La nuit était douce et paisible, et le calme inspiré par les jardins étaient des plus opportuns en ces temps troublés. La jeune nécromancienne avait décidé de s'y rendre, ses yeux ayant été attirés par la nature qui y régnait. Elle était une nouvelle venue dans l'établissement, arrivée seulement quelques jours auparavant. D'autant qu'elle se souvenait, chaque soir, elle sortait de chez elle pour humer le doux parfum de la nuit. Là, elle pouvait exercer ses dons en toute tranquilité, sans jamais être dérangée. Et puis, après tout, qui aurait osé déranger une telle créature, si imprévisible et si sombre d'apparence ? Personne jusqu'à maintenant, ou si il y avait parfois eu quelques courageux - ou quelques fous - qui étaient venus lui chercher querelle, elle les avait bien vite remis à leur place. Ëbène avait longé le lac pour parvenir à ces jardins - dont la surface s'était recouverte d'un léger voile de verglas sur son passage, elle avait voulu admirer le reflet des eaux - curieux miroir qui animait sa curiosité. C'était à travers les surfaces plates telles que celle de l'eau ou du cristal qu'elle usait parfois de ses dons obscurs, parce qu'elle pouvait y voir le reflet d'autres mondes. Notament un, dangereux et aussi imprévisible qu'elle, celui du royaume des Morts.

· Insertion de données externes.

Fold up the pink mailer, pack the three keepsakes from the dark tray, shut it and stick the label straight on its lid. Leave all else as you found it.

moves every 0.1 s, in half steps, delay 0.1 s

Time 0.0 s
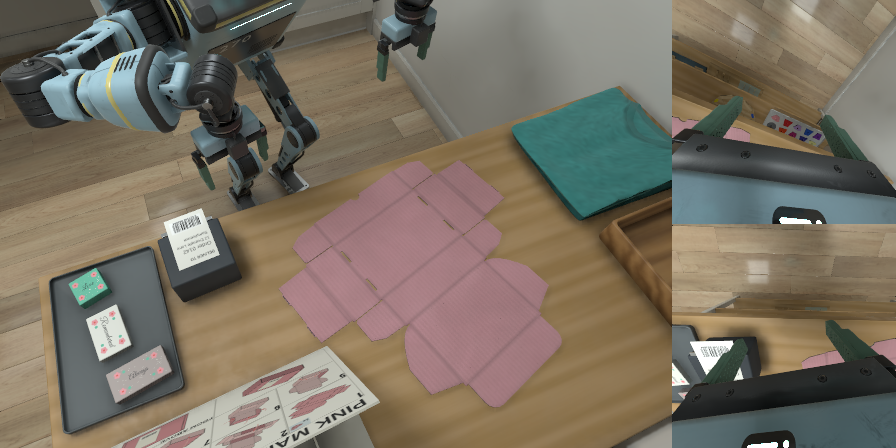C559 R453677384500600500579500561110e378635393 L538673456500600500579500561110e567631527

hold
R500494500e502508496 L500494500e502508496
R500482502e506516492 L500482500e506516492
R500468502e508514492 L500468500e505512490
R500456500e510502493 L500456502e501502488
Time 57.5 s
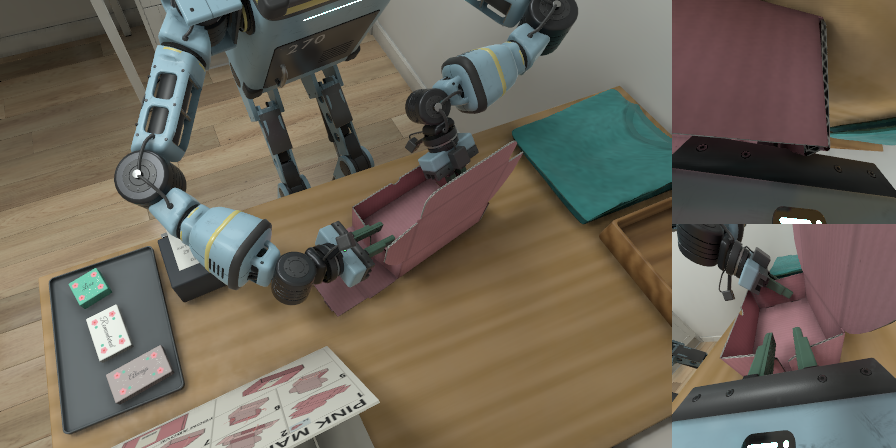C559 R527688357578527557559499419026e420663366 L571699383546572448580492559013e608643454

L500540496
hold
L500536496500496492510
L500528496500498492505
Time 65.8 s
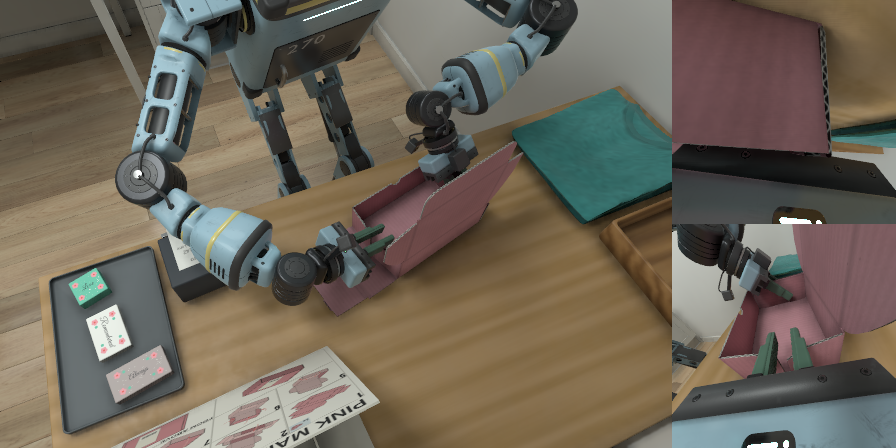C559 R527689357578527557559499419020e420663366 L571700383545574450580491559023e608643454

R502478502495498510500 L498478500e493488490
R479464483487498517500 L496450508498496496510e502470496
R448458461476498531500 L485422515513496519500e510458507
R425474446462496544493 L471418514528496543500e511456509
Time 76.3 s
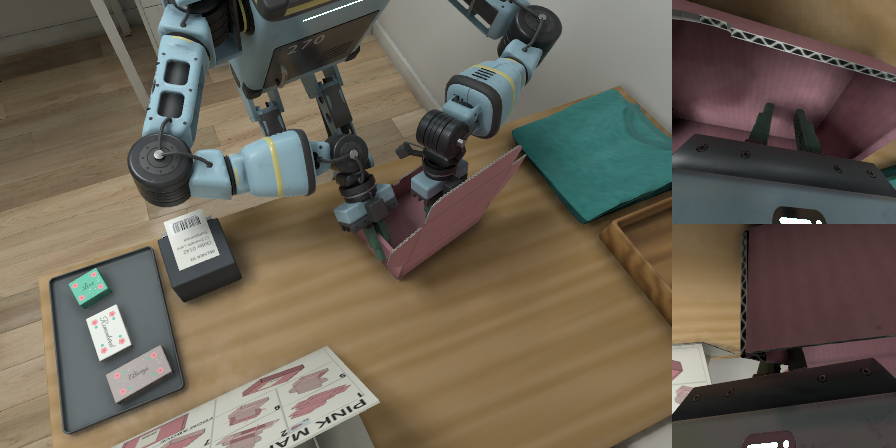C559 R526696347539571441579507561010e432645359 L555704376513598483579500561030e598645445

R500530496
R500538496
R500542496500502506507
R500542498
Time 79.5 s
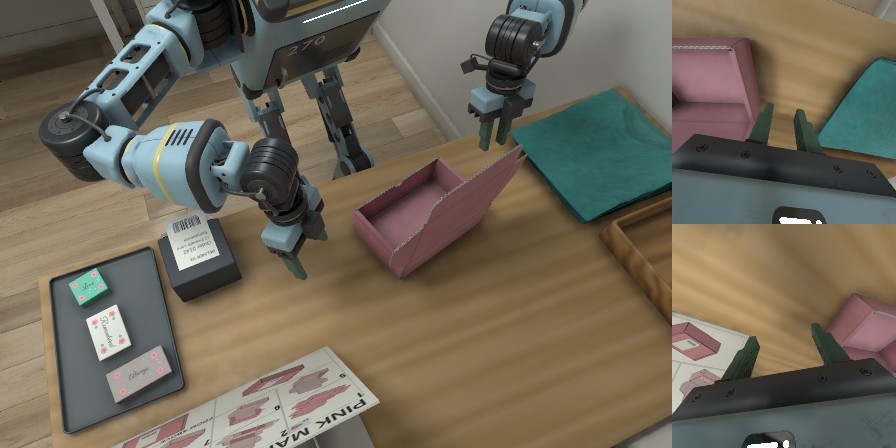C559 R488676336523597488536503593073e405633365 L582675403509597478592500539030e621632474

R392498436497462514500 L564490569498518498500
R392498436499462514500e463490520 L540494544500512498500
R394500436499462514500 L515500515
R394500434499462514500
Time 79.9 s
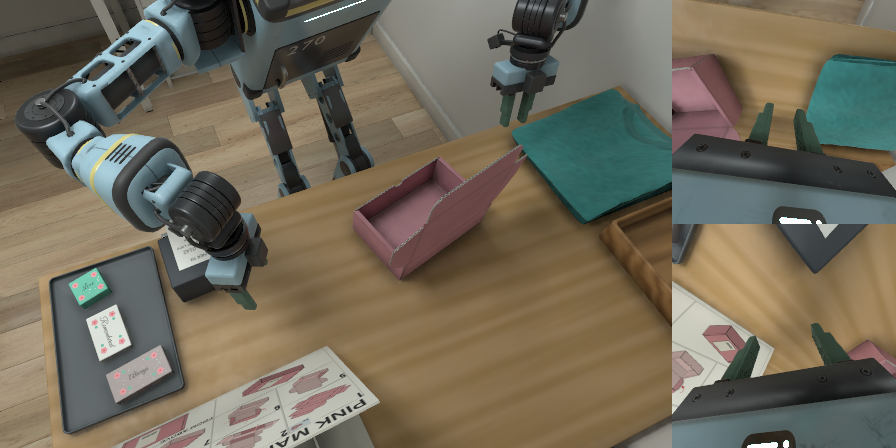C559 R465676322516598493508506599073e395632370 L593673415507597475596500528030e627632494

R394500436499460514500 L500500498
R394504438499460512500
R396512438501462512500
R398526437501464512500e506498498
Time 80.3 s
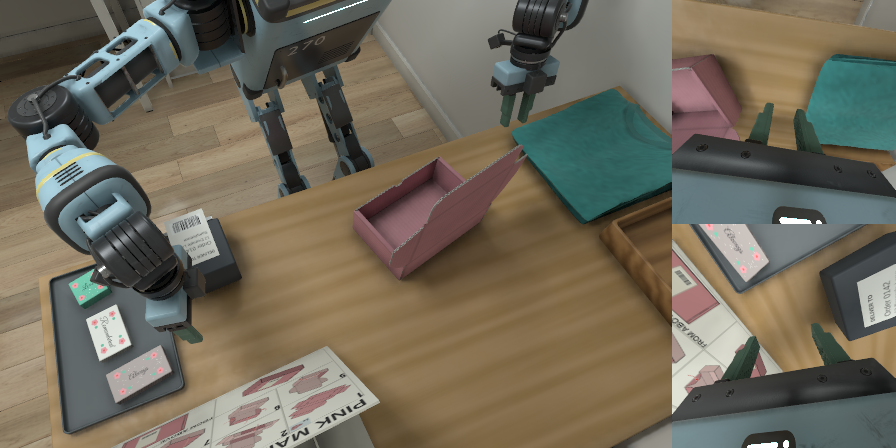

Elle était vêtue d'une robe aussi sombre qu'une nuit sans lune, néanmoins entièrement masquée par le long manteau d'ébène qu'elle portait, traînant derrière elle comme l'aurait fait l'apparat d'une reine. Elle marchait tranquillement sur l'étendue d'herbe des grands jardins, seule et rêveuse, plongée dans ses reflexions. Son regard se levait parfois vers le ciel et les nuages noirs qui ornaient cette nuit de printemps, songeuse, revisionnant sans cesse les images du passé. Elle pensait à son dragon - il ne devait pas être très loin -, au moment où il était arrivé dans sa vie, à tout les instants qu'elle avait passés en sa merveilleuse compagnie... A ses parents, éternelles figures de sa vie, ceux qui avaient forgés son caractère à partir de la source même des leurs. La mort de sa mère... Les rites funéraires, l'apogée de ses pouvoirs aussi noirs que les abysses, ce fameux jour où un imposteur lui avait ôté la vie... Les souvenirs revinrent en masse, sublimés par le voile d'une nuit propice aux rêveries.
Ëbène en sortit brusquement lorsqu'elle sentit une présence, non loin d'elle. Elle plissa les yeux, méfiante, puis aperçut une jeune femme, celle qui avait rompu ses chimères. Elle n'en montra rien, mais ressentit un certain soulagement au fond d'elle. C'était une jolie femme, une effigie au monde de la lumière tant son apparat, ses cheveux et sa peau étaient sublimés par une blancheur qui aurait seulement pu convenir à celle de la lune. Elle s'immobilisa un moment, analysant la nouvelle apparition de haut en bas, puis, voyant que l'Enfant de Lune avait tourné son visage vers elle, Ëbène lui adressa une légère inclination de la tête, signalant un salut silencieux.